Шум стал еще сильнее.
— Нечего сидеть сложа руки, ребята! — вырвались на середину круга два парня. — Надо их уничтожить! Ну, кто с нами? — и бросились к своим коням.
— Я! Я! Мы! — зазвучало со всех сторон.
И вот уже сотня всадников помчалась в Аксы-Барлык и Алдын-Булак. Араты с ходу набрасывали арканы на ограду, на купола монастырских строений и, гикая, нахлестывая коней, тянули арканы на себя. В клубах пыли рушилось хуре. В воздухе летали разорванные в клочья молитвенные книги.
Кто-то проткнул барабан. Трещали по швам занавески.
Жалкой кучкой сгрудились во дворе ламы. Большинство из них самого низкого ранга — хуураки, послушники. Тощие, оборванные, с выпирающими скулами, они стояли, опустив головы.
— Чаа! Нечего с ними разговаривать, — распорядился Бак-Кок. — Пусть разъезжаются по своим аалам и занимаются полезным трудом.
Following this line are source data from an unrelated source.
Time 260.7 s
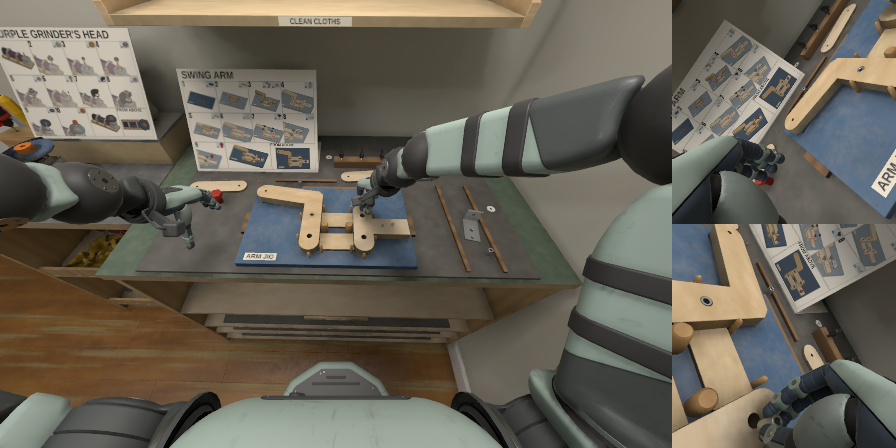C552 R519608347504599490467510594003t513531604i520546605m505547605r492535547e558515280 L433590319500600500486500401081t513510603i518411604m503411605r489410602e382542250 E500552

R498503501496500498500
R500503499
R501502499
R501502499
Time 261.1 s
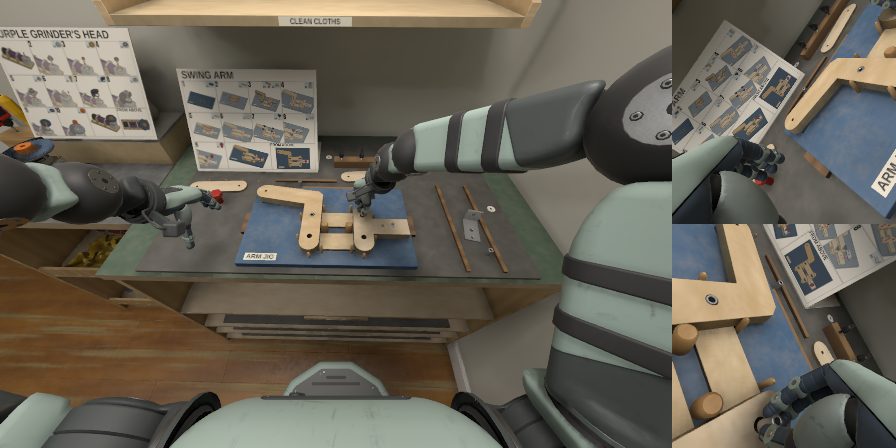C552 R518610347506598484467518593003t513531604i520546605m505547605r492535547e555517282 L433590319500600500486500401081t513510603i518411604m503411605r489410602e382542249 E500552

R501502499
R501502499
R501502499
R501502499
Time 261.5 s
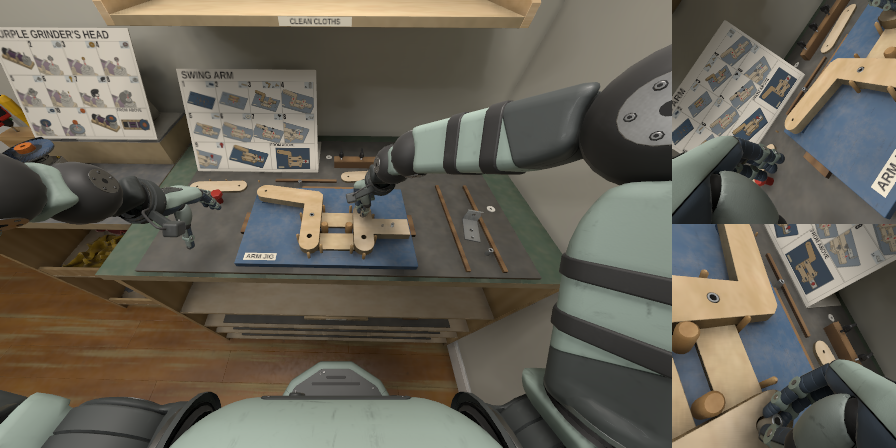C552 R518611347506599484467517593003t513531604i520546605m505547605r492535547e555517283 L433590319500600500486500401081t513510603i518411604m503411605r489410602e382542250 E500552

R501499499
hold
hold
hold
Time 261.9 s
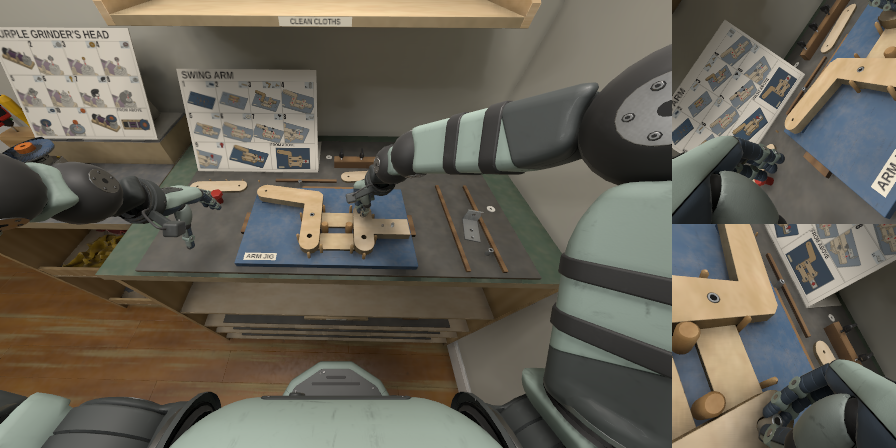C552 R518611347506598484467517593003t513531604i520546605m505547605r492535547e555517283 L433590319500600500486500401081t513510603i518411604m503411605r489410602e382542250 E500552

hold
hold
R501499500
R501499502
— Выращивайте скот! — подхватил Чыртак-оол. — Сами убедились: против вас народ ничего не имеет. Вас тоже обманывали.
Ламы, словно с аркана сорвались, засверкали пятками.
Ненависть бедняков к ламам и шаманам вскипела, как суп в котле, и выплеснулась разом, вдруг. Еще одна цепь спала с аратов.
* * *
Приступила к работе комиссия, назначенная ЦК. В нее вошли Шагдыр-Сюрюн, Седип-оол, Бак-Кок и Даландай. Меня ввели как министра просвещения.
Не обошлось без споров и здесь. Даже в самом Центральном Комитете не было единогласия. Сомневавшихся оказалось довольно много. Пугала сложность предстоящей работы. Никто, по существу, не знал, с чего начинать, по какому пути пойти.